Pets? Switch them to grain free, always switch pet food gradually, wash hands really well after petting them for now. Wash all their bedding.
Several people here are very knowledgeable about the typical and not-so-typical nutritional deficiencies connected to celiacs, they are very helpful.  Do a search on common vitamin deficiencies with Celiacs. It's usually not enough to just stop eating gluten and recover, your body needs some help. Get the best quality vitamins you can afford, look for capsules, not hard tablets (I've had much better luck with that anyway).  The forms of each vitamin can make a huge difference.  @KnittyKitty in here is tremendously knowledgeable about that. Many others too.
One step at a time.  Your world will soon be gluten free and you'll be feeling better.  
Ask questions here, lots of really knowledgeable and kind people here will help you.  

Thanks. Recently I was pushed by a naturopath I hadn't gone to before to start taking Folic Acid.  I questioned it at the time, but I went ahead and took it. 
OMG I felt horrible.  My BP systolic went from 110's-120's up to 140's and diastolic from 60's-70's up to 80's. I felt awful, felt heavy heart pounding, exhausted, irritable, not my sweetie pie self. 

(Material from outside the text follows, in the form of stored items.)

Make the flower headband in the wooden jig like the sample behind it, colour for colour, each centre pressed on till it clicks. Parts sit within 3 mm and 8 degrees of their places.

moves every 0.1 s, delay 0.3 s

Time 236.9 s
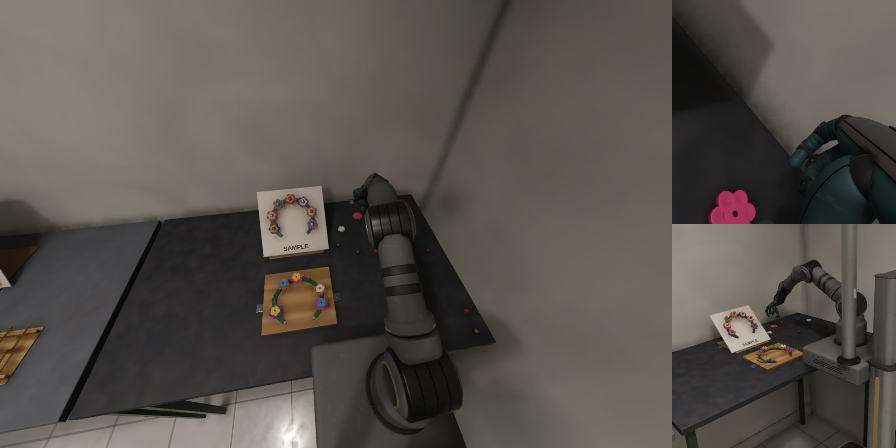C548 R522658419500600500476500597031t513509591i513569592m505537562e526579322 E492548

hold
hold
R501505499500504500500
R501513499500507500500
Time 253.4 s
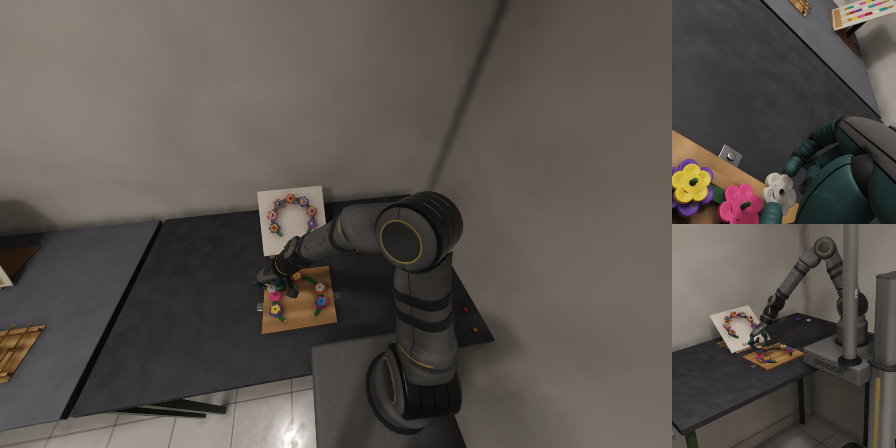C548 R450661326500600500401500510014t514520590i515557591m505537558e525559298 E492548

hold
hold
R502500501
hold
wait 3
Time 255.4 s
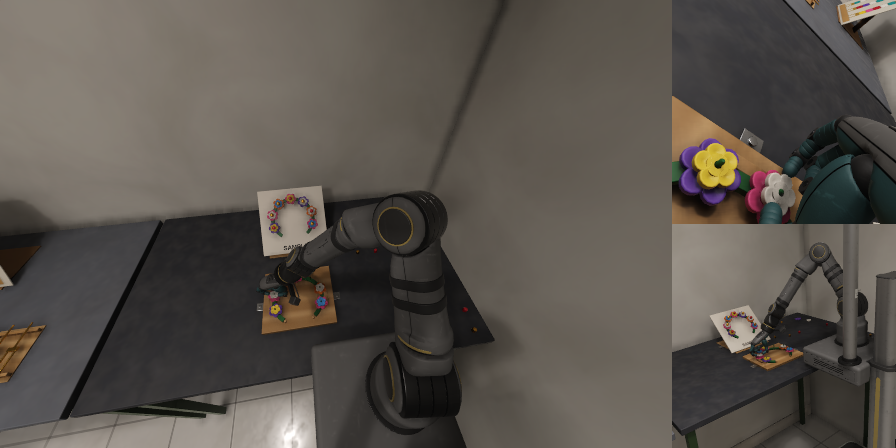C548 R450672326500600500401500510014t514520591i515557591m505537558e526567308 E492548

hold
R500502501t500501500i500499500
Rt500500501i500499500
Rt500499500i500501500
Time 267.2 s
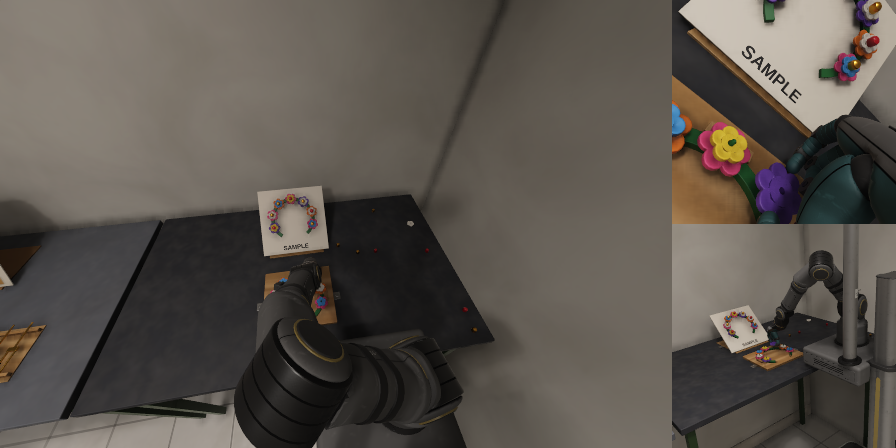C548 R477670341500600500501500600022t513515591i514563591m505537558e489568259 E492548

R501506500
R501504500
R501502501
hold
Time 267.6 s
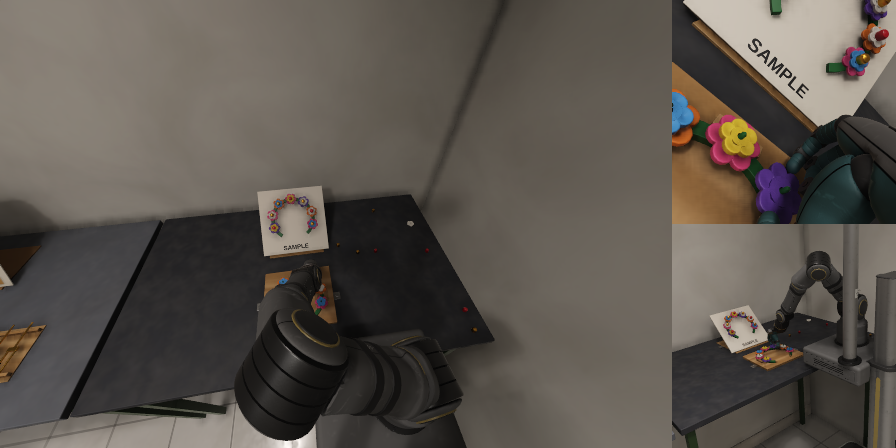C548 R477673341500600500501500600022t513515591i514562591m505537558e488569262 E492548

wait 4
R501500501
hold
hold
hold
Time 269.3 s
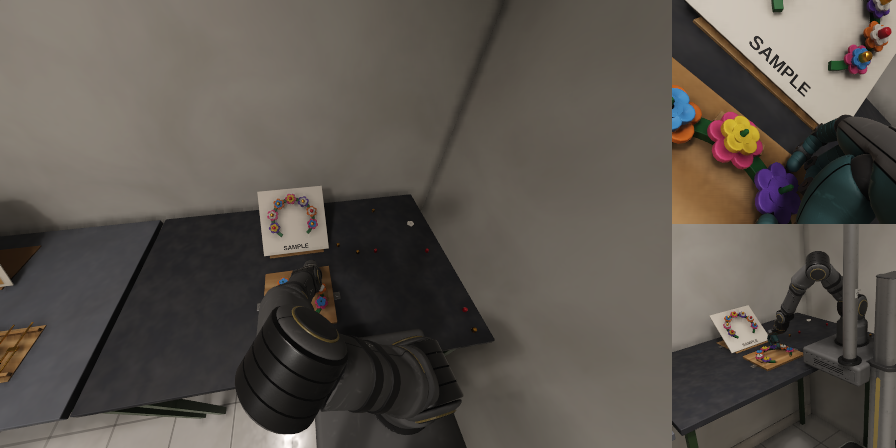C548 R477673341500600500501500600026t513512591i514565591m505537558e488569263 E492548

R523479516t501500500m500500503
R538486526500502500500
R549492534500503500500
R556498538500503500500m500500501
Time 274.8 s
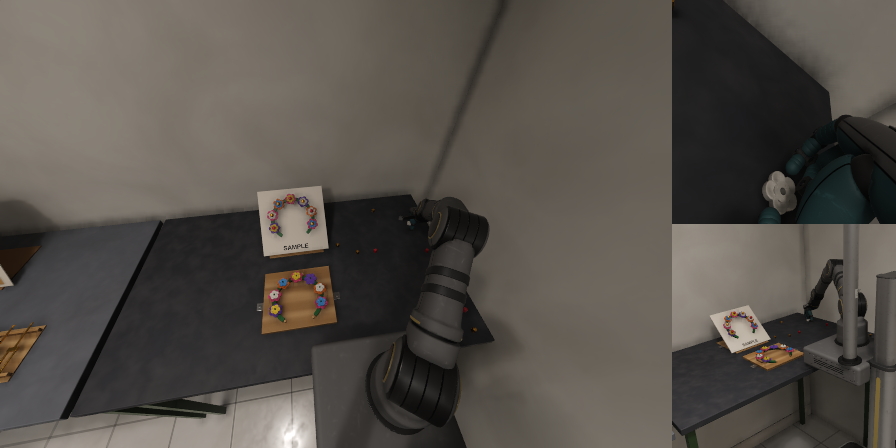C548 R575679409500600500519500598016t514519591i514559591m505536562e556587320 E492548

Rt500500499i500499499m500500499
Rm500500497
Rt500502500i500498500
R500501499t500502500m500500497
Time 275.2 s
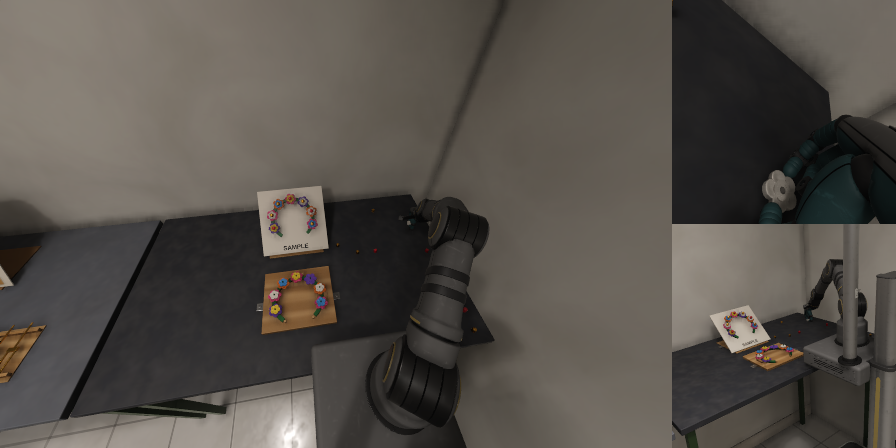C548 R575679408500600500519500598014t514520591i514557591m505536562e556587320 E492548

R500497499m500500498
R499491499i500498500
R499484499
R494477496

The worst part was severe insomnia, could not fall asleep until about 4:30am on the worst night.
Luckily I had not taken it for more than a week, suspected the Folic Acid, but stopped taking every supplement just in case.  BP went back to normal range a few days. I'm gradually adding back my supplements, and so far it's good.  I won't be adding back the Folic Acid.
I have never been tested for MTHFR, but I have always gotten amped up with caffeine or many B vitamins.  All my B complex and Multi contain methyl forms.  I am now suspecting I have MTHFR.
Definitely not going back to that naturopath.  
Thank you, appreciate the information, B.